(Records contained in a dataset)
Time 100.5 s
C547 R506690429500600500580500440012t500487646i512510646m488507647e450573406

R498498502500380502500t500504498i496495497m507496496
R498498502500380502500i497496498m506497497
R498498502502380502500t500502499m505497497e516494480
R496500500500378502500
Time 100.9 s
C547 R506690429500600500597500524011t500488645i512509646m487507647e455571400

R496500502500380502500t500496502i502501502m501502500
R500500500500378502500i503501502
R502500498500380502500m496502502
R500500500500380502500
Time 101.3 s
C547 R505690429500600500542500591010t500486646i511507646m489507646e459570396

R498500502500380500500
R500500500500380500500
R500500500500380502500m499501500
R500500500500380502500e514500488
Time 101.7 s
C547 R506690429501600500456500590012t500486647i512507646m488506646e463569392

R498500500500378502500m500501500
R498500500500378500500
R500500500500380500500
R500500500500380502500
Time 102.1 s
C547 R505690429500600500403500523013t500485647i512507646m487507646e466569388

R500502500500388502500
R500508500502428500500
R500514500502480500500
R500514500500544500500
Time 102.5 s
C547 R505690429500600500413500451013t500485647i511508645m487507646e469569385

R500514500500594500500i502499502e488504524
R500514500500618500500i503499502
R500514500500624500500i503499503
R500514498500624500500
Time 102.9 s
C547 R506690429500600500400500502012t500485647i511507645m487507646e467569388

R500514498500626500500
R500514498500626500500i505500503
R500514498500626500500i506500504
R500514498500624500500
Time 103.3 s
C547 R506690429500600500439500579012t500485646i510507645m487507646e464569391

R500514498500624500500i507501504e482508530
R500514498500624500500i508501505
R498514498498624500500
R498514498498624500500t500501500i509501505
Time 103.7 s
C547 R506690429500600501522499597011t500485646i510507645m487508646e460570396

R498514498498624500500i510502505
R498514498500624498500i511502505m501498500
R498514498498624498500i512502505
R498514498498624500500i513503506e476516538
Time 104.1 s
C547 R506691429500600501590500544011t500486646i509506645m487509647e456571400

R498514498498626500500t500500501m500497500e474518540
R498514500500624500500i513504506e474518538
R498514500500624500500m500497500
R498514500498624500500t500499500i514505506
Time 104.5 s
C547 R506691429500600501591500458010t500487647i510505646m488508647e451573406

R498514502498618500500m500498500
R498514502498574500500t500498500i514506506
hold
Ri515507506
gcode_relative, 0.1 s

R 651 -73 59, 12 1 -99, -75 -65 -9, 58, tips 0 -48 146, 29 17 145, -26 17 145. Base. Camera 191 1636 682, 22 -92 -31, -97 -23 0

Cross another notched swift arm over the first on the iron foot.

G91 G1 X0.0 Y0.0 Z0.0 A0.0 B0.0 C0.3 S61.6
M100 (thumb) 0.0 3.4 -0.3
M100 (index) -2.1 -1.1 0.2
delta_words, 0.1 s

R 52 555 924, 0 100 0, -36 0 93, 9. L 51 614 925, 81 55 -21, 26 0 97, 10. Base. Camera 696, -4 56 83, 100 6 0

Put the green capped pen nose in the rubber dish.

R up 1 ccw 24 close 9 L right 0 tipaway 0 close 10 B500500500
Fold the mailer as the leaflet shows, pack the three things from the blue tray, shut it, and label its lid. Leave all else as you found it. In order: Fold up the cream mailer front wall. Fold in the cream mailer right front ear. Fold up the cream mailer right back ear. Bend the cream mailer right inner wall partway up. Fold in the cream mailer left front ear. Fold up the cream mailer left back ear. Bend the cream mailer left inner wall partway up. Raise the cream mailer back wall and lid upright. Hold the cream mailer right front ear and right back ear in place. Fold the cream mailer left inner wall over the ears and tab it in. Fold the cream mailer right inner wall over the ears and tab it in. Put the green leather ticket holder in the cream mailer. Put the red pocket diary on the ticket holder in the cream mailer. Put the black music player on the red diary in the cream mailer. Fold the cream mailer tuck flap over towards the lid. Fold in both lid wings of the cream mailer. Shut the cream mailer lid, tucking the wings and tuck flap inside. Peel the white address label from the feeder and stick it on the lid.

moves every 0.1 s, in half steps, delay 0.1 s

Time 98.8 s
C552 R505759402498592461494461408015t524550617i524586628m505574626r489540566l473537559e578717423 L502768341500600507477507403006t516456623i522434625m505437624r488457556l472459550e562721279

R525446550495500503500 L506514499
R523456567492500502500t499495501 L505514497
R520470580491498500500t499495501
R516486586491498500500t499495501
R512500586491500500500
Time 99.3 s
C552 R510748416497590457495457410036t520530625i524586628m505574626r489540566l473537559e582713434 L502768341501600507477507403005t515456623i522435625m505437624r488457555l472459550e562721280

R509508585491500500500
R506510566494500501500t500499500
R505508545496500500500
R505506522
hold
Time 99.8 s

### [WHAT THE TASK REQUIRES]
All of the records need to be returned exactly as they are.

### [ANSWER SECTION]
Time 100.5 s
C547 R506690429500600500580500440012t500487646i512510646m488507647e450573406

R498498502500380502500t500504498i496495497m507496496
R498498502500380502500i497496498m506497497
R498498502502380502500t500502499m505497497e516494480
R496500500500378502500
Time 100.9 s
C547 R506690429500600500597500524011t500488645i512509646m487507647e455571400

R496500502500380502500t500496502i502501502m501502500
R500500500500378502500i503501502
R502500498500380502500m496502502
R500500500500380502500
Time 101.3 s
C547 R505690429500600500542500591010t500486646i511507646m489507646e459570396

R498500502500380500500
R500500500500380500500
R500500500500380502500m499501500
R500500500500380502500e514500488
Time 101.7 s
C547 R506690429501600500456500590012t500486647i512507646m488506646e463569392

R498500500500378502500m500501500
R498500500500378500500
R500500500500380500500
R500500500500380502500
Time 102.1 s
C547 R505690429500600500403500523013t500485647i512507646m487507646e466569388

R500502500500388502500
R500508500502428500500
R500514500502480500500
R500514500500544500500
Time 102.5 s
C547 R505690429500600500413500451013t500485647i511508645m487507646e469569385

R500514500500594500500i502499502e488504524
R500514500500618500500i503499502
R500514500500624500500i503499503
R500514498500624500500
Time 102.9 s
C547 R506690429500600500400500502012t500485647i511507645m487507646e467569388

R500514498500626500500
R500514498500626500500i505500503
R500514498500626500500i506500504
R500514498500624500500
Time 103.3 s
C547 R506690429500600500439500579012t500485646i510507645m487507646e464569391

R500514498500624500500i507501504e482508530
R500514498500624500500i508501505
R498514498498624500500
R498514498498624500500t500501500i509501505
Time 103.7 s
C547 R506690429500600501522499597011t500485646i510507645m487508646e460570396

R498514498498624500500i510502505
R498514498500624498500i511502505m501498500
R498514498498624498500i512502505
R498514498498624500500i513503506e476516538
Time 104.1 s
C547 R506691429500600501590500544011t500486646i509506645m487509647e456571400

R498514498498626500500t500500501m500497500e474518540
R498514500500624500500i513504506e474518538
R498514500500624500500m500497500
R498514500498624500500t500499500i514505506
Time 104.5 s
C547 R506691429500600501591500458010t500487647i510505646m488508647e451573406

R498514502498618500500m500498500
R498514502498574500500t500498500i514506506
hold
Ri515507506
gcode_relative, 0.1 s

R 651 -73 59, 12 1 -99, -75 -65 -9, 58, tips 0 -48 146, 29 17 145, -26 17 145. Base. Camera 191 1636 682, 22 -92 -31, -97 -23 0

Cross another notched swift arm over the first on the iron foot.

G91 G1 X0.0 Y0.0 Z0.0 A0.0 B0.0 C0.3 S61.6
M100 (thumb) 0.0 3.4 -0.3
M100 (index) -2.1 -1.1 0.2
delta_words, 0.1 s

R 52 555 924, 0 100 0, -36 0 93, 9. L 51 614 925, 81 55 -21, 26 0 97, 10. Base. Camera 696, -4 56 83, 100 6 0

Put the green capped pen nose in the rubber dish.

R up 1 ccw 24 close 9 L right 0 tipaway 0 close 10 B500500500
Fold the mailer as the leaflet shows, pack the three things from the blue tray, shut it, and label its lid. Leave all else as you found it. In order: Fold up the cream mailer front wall. Fold in the cream mailer right front ear. Fold up the cream mailer right back ear. Bend the cream mailer right inner wall partway up. Fold in the cream mailer left front ear. Fold up the cream mailer left back ear. Bend the cream mailer left inner wall partway up. Raise the cream mailer back wall and lid upright. Hold the cream mailer right front ear and right back ear in place. Fold the cream mailer left inner wall over the ears and tab it in. Fold the cream mailer right inner wall over the ears and tab it in. Put the green leather ticket holder in the cream mailer. Put the red pocket diary on the ticket holder in the cream mailer. Put the black music player on the red diary in the cream mailer. Fold the cream mailer tuck flap over towards the lid. Fold in both lid wings of the cream mailer. Shut the cream mailer lid, tucking the wings and tuck flap inside. Peel the white address label from the feeder and stick it on the lid.

moves every 0.1 s, in half steps, delay 0.1 s

Time 98.8 s
C552 R505759402498592461494461408015t524550617i524586628m505574626r489540566l473537559e578717423 L502768341500600507477507403006t516456623i522434625m505437624r488457556l472459550e562721279

R525446550495500503500 L506514499
R523456567492500502500t499495501 L505514497
R520470580491498500500t499495501
R516486586491498500500t499495501
R512500586491500500500
Time 99.3 s
C552 R510748416497590457495457410036t520530625i524586628m505574626r489540566l473537559e582713434 L502768341501600507477507403005t515456623i522435625m505437624r488457555l472459550e562721280

R509508585491500500500
R506510566494500501500t500499500
R505508545496500500500
R505506522
hold
Time 99.8 s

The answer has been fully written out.